Lend the private sector an ear

Private sector players have been openly critical of the proposed new Tourism Act, taking umbrage at the narrowing down of private sector participation in industry governing bodies. The overall thrust of the call for a new Act has been the State’s contention that the existing Act has not had the desired effectiveness, and that the private sector’s participation has blocked the potential for progression.

As with any new legislation, timing matters as much as consideration over whether it is, indeed, necessary, and whether it is the right solution to the problem being addressed. Policy upheavals can often be a complex solution to something that can be easier fixed by better implementation of existing policy. The desire of incumbent politicians to leave their footprint on important legislation may sometimes fail to consider the breadth of work involved and the consequent costs. Too often, a well-considered amendment to existing enactments is a far more effective response.

Some legislation takes years to draft, and may even go through successive governments before finally becoming law. The present Tourism Act was one such piece of legislation, drafted over years of stakeholder consultations before coming into effect in 2007. Any evaluation of the Act must consider the fact that it has been in force during a time when the tourism industry was propelled to the heady successes it enjoyed post-War and pre-Covid.

Public-private partnership, while a balancing act, is necessary for successful policy design and implementation. In some industries at least – most certainly among them the tourism industry – private sector knowhow and expertise far outweigh the skills and knowledge residing with the Government alone. Thus, finding a way of working together is in both parties’ benefit, and in the greater interest of the national economy.

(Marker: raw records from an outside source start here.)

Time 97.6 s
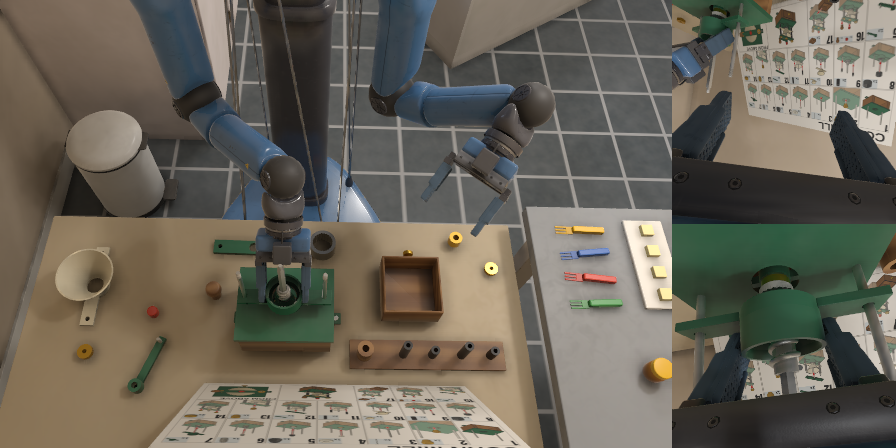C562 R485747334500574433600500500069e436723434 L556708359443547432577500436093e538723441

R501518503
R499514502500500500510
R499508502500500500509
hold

This isn’t to suggest that private sector participation is always rosy. The most common downside of private sector participation in policy implementation is the influence leveraged by a handful of powerful personalities. Historically however, it is those associations with strong leaders that have amassed influence and driven change within the industries they represent. While the private sector, by design, is more dynamic and responsive and modern, in its participation within industry collectives, even the private sector has the potential to adopt a backward, ineffective mindset.

In the final equation, the effectiveness of any proposed legislation rests on the matter of how well it considers the interests of key stakeholders; if there is opposition from the private sector, experts, and industry veterans, then it is in the country’s interests to reach consensus. Drafting effective law takes real consideration of multiple interests and suitable representation. 

Take for example the proposed ban on chemical fertiliser in “the near future”: it is vital that those whose livelihood is agriculture be consulted on the availability, supply, and use of suitable alternatives, and the impact of the switch on their yields.

Ineffective, ill-considered, rushed-through-for-whatever-reasons policies serve no one’s interests. The last thing Sri Lanka needs is the uncertainty and indiscipline wrought by policy paralysis, which could very well sour the tenuous relationship between the State and private business.